Building manager who confessed to murdering teen in bathtub let mother make horrific discovery

A DNA link may have solved a decades-old cold case

Police have named a suspect in the nearly 40-year-old rape and murder of a 16-year-old girl who was found dead in her bathtub in 1977.

According to the Deseret News, Patrick McCabe confessed for the brutal killing of Sharon Schollmeyer on Wednesday after DNA linked the suspect to the crime nearly four decades later. Formal charges are still pending.

McCabe, who is now 59 and has been living in Florida, was no stranger to the victim: He was the building manager at the Salt Lake City apartment building where she lived, and let Sharon’s mother into the apartment when she went to check on her daughter — knowing full well what she would find.

 

“What kind of guts he had,” Sally Kadleck told the Deseret News. “I mean, really he knew what he had done and yet he went ahead and let me in.”

McCabe was charged on Friday with murder, aggravated burglary and aggravated sexual assault.
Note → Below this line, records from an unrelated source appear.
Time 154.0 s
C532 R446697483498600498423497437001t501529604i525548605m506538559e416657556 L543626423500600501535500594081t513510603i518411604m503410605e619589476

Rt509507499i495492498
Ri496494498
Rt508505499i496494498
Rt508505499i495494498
He reportedly confessed to police that he entered Sharon’s apartment with his key, held a knife to her while he raped her, and carried her to the bathtub where he strangled her and held her down in six inches of water. He used the halter top Sharon was wearing to gag her during the attack.

According to the Deseret News, investigators submitted the halter top for DNA testing in 2013. When the DNA was submitted to a national sex offender database last year, McCabe came up as a match. He was jailed in 1999 for a sexual offense against a minor.

Kadleck told the Deseret News that she was surprised and relieved to have some closure on her daughter’s brutal murder.

“You don’t really hold out much hope after all these years,” she said.